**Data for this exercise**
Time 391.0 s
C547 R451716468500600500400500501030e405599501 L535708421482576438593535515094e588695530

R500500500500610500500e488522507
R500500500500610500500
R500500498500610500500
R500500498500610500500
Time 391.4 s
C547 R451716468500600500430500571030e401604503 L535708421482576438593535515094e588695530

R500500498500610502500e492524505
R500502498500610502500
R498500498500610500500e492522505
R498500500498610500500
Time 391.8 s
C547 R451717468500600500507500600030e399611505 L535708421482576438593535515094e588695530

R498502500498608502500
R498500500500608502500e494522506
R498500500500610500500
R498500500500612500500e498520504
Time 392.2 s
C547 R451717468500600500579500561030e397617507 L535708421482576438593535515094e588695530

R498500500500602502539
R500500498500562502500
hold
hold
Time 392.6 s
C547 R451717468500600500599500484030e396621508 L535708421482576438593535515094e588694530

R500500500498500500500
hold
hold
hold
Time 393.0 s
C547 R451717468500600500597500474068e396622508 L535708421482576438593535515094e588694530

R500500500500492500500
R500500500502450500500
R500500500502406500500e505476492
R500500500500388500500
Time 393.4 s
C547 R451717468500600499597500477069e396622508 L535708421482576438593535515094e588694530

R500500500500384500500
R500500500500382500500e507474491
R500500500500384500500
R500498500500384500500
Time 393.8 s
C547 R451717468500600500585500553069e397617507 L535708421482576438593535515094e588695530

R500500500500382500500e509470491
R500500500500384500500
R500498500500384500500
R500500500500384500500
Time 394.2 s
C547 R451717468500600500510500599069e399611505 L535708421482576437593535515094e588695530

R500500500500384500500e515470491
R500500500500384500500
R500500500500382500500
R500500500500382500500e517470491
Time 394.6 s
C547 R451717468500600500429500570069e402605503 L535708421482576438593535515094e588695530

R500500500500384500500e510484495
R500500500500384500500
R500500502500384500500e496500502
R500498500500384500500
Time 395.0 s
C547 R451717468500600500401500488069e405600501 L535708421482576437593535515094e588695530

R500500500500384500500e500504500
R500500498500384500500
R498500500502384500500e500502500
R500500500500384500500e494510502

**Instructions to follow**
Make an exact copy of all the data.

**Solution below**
Time 391.0 s
C547 R451716468500600500400500501030e405599501 L535708421482576438593535515094e588695530

R500500500500610500500e488522507
R500500500500610500500
R500500498500610500500
R500500498500610500500
Time 391.4 s
C547 R451716468500600500430500571030e401604503 L535708421482576438593535515094e588695530

R500500498500610502500e492524505
R500502498500610502500
R498500498500610500500e492522505
R498500500498610500500
Time 391.8 s
C547 R451717468500600500507500600030e399611505 L535708421482576438593535515094e588695530

R498502500498608502500
R498500500500608502500e494522506
R498500500500610500500
R498500500500612500500e498520504
Time 392.2 s
C547 R451717468500600500579500561030e397617507 L535708421482576438593535515094e588695530

R498500500500602502539
R500500498500562502500
hold
hold
Time 392.6 s
C547 R451717468500600500599500484030e396621508 L535708421482576438593535515094e588694530

R500500500498500500500
hold
hold
hold
Time 393.0 s
C547 R451717468500600500597500474068e396622508 L535708421482576438593535515094e588694530

R500500500500492500500
R500500500502450500500
R500500500502406500500e505476492
R500500500500388500500
Time 393.4 s
C547 R451717468500600499597500477069e396622508 L535708421482576438593535515094e588694530

R500500500500384500500
R500500500500382500500e507474491
R500500500500384500500
R500498500500384500500
Time 393.8 s
C547 R451717468500600500585500553069e397617507 L535708421482576438593535515094e588695530

R500500500500382500500e509470491
R500500500500384500500
R500498500500384500500
R500500500500384500500
Time 394.2 s
C547 R451717468500600500510500599069e399611505 L535708421482576437593535515094e588695530

R500500500500384500500e515470491
R500500500500384500500
R500500500500382500500
R500500500500382500500e517470491
Time 394.6 s
C547 R451717468500600500429500570069e402605503 L535708421482576438593535515094e588695530

R500500500500384500500e510484495
R500500500500384500500
R500500502500384500500e496500502
R500498500500384500500
Time 395.0 s
C547 R451717468500600500401500488069e405600501 L535708421482576437593535515094e588695530

R500500500500384500500e500504500
R500500498500384500500
R498500500502384500500e500502500
R500500500500384500500e494510502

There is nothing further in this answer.